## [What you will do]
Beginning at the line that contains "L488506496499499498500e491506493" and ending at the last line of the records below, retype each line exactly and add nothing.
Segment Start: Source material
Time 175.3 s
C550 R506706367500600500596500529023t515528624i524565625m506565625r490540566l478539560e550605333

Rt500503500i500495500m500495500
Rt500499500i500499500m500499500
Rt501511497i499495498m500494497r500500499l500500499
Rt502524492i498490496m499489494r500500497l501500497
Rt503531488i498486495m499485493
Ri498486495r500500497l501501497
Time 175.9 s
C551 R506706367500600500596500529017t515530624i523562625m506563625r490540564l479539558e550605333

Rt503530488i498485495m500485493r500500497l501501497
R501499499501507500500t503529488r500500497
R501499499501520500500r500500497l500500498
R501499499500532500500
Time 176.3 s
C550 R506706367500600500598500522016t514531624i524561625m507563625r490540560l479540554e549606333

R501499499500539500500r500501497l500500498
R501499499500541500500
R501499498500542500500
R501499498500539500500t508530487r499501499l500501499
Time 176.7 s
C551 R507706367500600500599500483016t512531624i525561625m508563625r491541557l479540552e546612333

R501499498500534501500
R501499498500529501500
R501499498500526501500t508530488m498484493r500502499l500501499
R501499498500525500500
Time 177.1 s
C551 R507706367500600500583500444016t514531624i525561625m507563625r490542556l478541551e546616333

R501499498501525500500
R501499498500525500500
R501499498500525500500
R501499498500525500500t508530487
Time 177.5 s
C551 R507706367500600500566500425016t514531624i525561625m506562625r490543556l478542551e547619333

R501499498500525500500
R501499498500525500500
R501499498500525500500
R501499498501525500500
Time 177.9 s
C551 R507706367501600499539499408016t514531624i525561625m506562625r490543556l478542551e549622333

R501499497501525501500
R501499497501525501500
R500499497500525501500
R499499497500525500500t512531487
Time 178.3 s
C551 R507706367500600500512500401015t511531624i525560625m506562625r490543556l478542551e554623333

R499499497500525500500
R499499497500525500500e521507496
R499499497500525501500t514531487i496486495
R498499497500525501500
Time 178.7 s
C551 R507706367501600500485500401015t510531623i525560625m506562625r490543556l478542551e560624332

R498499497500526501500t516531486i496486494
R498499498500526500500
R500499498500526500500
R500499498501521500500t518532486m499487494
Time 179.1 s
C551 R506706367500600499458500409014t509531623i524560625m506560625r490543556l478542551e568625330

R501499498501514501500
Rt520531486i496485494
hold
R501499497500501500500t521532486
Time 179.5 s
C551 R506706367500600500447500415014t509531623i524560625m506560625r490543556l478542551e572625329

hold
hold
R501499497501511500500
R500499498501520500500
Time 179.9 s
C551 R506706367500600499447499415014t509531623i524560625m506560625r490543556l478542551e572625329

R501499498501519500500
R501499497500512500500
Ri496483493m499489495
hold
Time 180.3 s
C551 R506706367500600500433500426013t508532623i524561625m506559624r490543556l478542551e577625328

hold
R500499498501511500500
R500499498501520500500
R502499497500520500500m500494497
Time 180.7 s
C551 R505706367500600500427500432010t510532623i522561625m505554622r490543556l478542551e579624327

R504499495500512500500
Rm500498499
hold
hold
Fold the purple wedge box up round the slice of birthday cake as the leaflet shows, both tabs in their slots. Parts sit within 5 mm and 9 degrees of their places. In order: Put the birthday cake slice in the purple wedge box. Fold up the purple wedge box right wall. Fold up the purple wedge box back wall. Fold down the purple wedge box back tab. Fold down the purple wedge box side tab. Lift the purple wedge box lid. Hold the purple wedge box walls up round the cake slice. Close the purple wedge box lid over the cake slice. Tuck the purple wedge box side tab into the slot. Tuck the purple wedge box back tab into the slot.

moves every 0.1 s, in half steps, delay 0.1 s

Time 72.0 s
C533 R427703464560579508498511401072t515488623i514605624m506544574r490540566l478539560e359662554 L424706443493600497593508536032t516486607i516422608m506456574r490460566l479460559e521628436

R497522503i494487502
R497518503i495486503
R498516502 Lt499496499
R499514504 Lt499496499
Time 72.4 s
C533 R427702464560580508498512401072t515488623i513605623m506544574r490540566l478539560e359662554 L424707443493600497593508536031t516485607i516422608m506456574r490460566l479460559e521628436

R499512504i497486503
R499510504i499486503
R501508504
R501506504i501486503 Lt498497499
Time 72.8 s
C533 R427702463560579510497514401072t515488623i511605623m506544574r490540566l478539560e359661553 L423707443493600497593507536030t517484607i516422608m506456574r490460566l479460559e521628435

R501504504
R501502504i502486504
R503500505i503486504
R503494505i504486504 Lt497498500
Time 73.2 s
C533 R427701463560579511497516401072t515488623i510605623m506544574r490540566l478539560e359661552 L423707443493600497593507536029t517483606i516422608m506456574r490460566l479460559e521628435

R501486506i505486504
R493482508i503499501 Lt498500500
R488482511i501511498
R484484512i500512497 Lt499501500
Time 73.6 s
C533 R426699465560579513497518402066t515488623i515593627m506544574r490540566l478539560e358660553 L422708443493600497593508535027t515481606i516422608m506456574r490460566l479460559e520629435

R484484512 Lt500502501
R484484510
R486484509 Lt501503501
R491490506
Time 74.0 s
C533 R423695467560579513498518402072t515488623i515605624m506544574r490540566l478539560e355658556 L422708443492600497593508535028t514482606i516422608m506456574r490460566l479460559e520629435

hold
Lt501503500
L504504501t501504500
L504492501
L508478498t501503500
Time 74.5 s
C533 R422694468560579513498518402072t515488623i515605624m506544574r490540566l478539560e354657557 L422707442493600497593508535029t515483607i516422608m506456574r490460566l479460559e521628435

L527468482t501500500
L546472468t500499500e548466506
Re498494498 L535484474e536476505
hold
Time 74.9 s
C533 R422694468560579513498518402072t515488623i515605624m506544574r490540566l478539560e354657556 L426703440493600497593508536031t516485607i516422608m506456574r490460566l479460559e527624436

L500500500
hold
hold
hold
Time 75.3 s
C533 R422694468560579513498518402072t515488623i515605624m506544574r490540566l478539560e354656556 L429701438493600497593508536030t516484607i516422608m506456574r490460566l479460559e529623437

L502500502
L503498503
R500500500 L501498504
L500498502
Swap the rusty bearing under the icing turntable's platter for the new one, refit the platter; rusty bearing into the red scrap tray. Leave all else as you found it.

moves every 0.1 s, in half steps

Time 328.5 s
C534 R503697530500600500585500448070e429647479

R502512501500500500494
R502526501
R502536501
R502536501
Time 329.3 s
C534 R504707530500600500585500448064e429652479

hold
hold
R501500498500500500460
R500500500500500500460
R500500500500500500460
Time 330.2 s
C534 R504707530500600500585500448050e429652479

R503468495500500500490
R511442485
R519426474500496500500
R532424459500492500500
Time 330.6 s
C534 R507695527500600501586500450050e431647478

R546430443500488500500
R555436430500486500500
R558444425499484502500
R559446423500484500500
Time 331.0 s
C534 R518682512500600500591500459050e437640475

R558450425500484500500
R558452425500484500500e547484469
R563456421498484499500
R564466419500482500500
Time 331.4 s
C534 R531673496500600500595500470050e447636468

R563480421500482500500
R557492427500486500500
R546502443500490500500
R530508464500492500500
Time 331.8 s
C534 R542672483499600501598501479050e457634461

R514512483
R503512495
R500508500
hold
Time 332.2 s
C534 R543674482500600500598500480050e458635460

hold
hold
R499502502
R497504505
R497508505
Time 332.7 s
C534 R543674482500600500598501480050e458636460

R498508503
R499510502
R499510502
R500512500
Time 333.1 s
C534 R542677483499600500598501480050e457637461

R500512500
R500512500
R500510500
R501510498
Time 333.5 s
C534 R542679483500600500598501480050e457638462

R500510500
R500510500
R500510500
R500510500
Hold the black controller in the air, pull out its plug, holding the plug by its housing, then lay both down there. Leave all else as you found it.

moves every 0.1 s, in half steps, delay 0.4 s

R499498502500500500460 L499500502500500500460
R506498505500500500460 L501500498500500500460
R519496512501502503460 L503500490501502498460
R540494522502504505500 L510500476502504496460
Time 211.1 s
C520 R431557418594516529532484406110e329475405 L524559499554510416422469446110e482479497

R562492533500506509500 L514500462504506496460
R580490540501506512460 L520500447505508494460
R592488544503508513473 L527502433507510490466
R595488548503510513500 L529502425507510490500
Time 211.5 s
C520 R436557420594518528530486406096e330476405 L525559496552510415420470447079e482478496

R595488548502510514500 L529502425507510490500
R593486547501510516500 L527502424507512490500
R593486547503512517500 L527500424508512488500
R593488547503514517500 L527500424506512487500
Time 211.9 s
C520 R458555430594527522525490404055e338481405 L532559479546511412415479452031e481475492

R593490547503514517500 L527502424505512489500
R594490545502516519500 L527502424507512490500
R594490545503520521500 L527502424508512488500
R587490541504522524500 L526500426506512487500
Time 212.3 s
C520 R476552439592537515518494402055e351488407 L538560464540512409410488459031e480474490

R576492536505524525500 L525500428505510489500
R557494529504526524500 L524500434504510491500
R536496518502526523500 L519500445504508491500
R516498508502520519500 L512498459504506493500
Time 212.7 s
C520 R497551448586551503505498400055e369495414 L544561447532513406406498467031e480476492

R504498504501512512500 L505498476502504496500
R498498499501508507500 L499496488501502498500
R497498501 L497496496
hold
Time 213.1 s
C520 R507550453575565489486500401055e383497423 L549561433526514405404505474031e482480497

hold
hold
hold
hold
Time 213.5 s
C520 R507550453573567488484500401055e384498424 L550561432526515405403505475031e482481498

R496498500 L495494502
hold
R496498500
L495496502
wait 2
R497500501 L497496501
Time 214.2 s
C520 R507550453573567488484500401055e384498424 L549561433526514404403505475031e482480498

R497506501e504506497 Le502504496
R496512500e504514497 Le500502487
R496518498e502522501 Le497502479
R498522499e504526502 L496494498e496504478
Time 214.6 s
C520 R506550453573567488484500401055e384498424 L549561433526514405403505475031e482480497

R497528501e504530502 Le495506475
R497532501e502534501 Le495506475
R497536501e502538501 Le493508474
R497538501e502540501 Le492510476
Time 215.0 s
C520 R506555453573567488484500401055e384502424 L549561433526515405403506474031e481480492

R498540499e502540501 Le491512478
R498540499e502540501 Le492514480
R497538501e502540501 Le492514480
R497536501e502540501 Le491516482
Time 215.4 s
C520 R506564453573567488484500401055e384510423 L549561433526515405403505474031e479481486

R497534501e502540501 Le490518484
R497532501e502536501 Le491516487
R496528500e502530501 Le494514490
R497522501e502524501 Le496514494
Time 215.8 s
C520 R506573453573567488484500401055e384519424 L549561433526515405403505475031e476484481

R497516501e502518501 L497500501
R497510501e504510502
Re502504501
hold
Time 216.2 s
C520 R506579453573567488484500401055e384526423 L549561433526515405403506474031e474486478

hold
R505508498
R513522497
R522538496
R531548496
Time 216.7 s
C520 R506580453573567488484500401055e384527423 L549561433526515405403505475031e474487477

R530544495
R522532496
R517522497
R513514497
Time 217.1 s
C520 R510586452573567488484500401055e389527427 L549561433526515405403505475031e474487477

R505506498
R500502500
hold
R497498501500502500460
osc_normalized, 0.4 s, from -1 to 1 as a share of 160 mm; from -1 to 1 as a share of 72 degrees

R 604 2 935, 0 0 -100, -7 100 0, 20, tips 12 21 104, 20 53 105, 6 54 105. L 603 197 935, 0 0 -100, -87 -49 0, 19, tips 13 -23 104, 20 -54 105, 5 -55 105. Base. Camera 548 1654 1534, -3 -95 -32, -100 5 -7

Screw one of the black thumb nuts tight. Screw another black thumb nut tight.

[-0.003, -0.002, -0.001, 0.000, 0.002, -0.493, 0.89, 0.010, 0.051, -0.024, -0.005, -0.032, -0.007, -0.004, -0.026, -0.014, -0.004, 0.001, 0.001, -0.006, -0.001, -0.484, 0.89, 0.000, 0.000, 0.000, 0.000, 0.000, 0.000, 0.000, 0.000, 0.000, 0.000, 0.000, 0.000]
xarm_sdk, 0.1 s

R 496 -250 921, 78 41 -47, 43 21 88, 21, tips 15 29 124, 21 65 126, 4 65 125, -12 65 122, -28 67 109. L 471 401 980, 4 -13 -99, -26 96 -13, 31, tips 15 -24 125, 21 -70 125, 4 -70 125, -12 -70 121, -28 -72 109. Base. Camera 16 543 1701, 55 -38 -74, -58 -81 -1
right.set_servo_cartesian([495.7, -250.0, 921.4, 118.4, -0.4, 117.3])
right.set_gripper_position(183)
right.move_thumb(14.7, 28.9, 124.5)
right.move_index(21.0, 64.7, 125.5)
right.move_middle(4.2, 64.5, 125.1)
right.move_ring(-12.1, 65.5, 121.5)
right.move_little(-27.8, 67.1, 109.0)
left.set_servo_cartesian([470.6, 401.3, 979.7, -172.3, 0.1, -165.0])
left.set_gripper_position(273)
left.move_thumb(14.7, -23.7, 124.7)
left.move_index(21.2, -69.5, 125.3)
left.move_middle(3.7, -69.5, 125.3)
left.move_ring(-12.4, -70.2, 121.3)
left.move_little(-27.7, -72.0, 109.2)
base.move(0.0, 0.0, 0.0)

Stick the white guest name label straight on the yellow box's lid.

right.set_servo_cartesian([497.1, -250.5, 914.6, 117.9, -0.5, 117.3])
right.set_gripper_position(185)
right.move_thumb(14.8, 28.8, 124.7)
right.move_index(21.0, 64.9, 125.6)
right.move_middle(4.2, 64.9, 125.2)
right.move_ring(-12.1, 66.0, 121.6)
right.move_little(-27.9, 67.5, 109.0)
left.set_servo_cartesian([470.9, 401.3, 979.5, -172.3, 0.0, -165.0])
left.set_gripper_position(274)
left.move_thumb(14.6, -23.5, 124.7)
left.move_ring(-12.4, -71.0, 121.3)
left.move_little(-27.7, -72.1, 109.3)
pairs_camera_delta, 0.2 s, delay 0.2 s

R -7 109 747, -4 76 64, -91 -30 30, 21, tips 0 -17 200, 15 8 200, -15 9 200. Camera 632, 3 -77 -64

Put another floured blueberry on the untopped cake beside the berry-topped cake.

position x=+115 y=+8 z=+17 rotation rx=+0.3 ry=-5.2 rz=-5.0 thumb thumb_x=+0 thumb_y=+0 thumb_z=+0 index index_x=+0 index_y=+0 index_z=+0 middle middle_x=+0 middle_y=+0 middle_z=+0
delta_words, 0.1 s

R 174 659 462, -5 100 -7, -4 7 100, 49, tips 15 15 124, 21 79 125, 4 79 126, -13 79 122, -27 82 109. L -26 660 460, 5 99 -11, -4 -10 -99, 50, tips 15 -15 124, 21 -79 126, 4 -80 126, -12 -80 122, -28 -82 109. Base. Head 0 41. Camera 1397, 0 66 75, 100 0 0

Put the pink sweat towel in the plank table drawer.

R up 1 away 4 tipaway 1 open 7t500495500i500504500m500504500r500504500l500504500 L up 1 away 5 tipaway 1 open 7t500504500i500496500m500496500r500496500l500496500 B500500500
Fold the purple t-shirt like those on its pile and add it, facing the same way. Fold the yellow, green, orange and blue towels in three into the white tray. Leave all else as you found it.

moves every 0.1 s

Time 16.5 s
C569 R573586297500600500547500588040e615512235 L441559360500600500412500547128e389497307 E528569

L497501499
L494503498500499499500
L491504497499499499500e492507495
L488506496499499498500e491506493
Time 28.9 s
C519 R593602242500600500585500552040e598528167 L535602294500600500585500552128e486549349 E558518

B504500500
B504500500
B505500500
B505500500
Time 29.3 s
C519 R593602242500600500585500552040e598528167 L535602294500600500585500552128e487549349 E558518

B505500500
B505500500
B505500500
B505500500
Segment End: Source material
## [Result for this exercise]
L488506496499499498500e491506493
Time 28.9 s
C519 R593602242500600500585500552040e598528167 L535602294500600500585500552128e486549349 E558518

B504500500
B504500500
B505500500
B505500500
Time 29.3 s
C519 R593602242500600500585500552040e598528167 L535602294500600500585500552128e487549349 E558518

B505500500
B505500500
B505500500
B505500500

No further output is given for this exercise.